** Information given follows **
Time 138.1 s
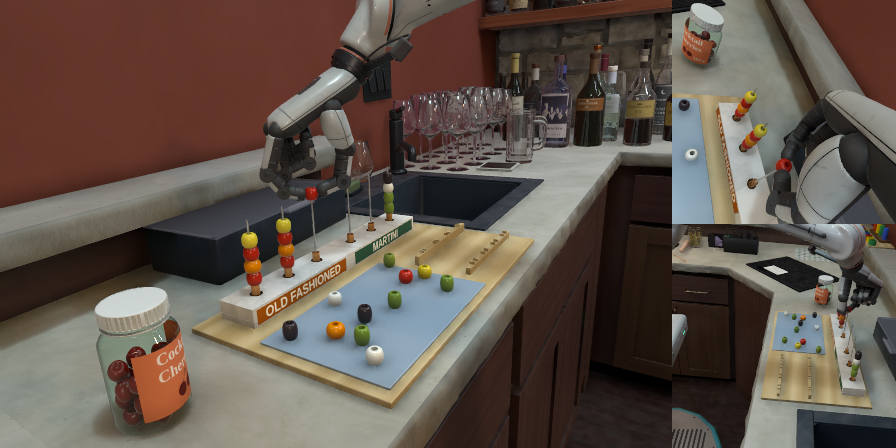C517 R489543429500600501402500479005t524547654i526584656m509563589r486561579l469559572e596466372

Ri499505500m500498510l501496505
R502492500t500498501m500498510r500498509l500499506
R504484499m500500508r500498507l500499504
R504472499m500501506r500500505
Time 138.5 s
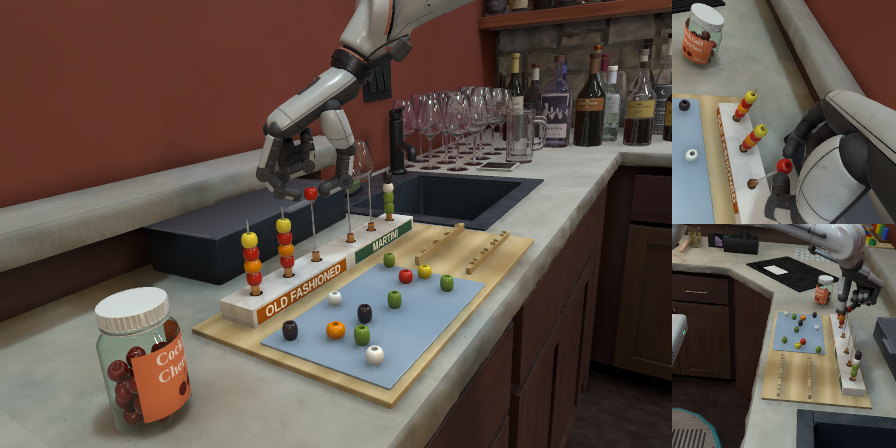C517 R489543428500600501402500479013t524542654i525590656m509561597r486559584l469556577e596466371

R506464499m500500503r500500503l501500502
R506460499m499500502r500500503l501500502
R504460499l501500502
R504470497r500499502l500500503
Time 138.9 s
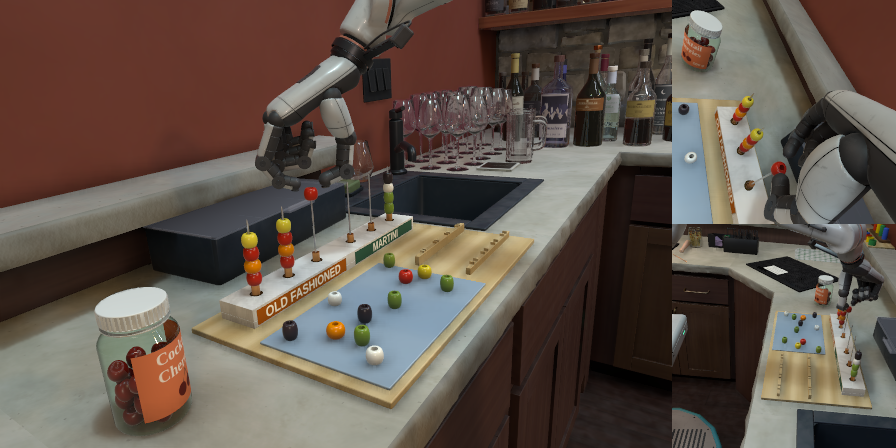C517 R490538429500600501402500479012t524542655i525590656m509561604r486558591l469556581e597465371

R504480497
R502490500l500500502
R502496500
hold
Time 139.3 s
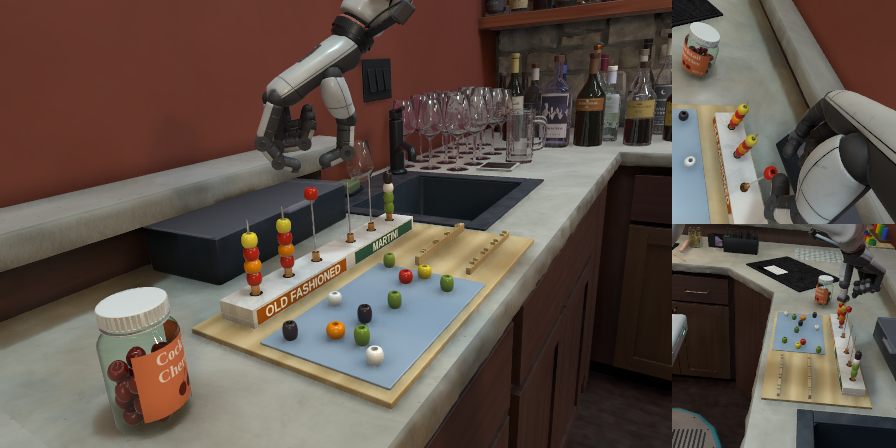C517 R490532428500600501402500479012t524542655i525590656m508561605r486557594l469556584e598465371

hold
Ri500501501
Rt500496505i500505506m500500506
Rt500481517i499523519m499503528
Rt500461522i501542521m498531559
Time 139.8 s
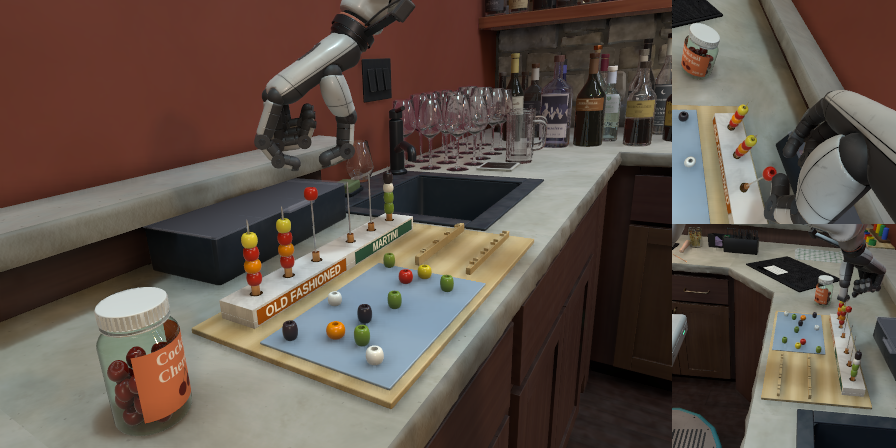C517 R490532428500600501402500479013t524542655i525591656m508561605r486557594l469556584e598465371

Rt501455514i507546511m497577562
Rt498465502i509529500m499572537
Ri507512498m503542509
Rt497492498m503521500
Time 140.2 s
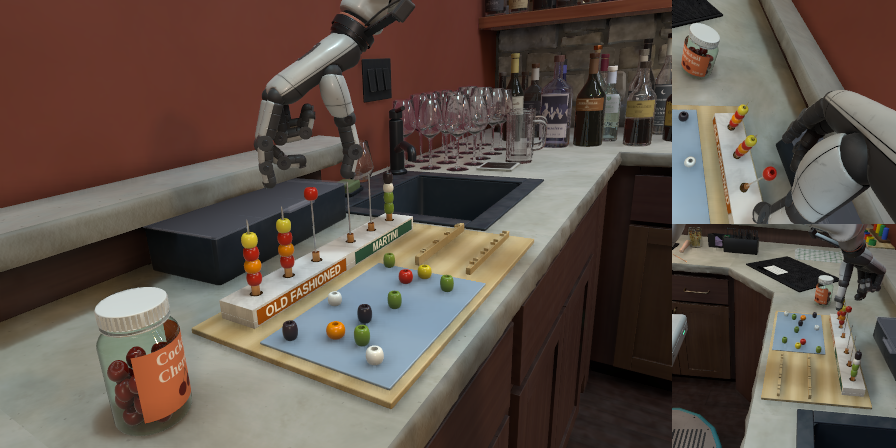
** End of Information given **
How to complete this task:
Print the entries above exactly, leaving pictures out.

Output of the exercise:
Time 138.1 s
C517 R489543429500600501402500479005t524547654i526584656m509563589r486561579l469559572e596466372

Ri499505500m500498510l501496505
R502492500t500498501m500498510r500498509l500499506
R504484499m500500508r500498507l500499504
R504472499m500501506r500500505
Time 138.5 s
C517 R489543428500600501402500479013t524542654i525590656m509561597r486559584l469556577e596466371

R506464499m500500503r500500503l501500502
R506460499m499500502r500500503l501500502
R504460499l501500502
R504470497r500499502l500500503
Time 138.9 s
C517 R490538429500600501402500479012t524542655i525590656m509561604r486558591l469556581e597465371

R504480497
R502490500l500500502
R502496500
hold
Time 139.3 s
C517 R490532428500600501402500479012t524542655i525590656m508561605r486557594l469556584e598465371

hold
Ri500501501
Rt500496505i500505506m500500506
Rt500481517i499523519m499503528
Rt500461522i501542521m498531559
Time 139.8 s
C517 R490532428500600501402500479013t524542655i525591656m508561605r486557594l469556584e598465371

Rt501455514i507546511m497577562
Rt498465502i509529500m499572537
Ri507512498m503542509
Rt497492498m503521500
Time 140.2 s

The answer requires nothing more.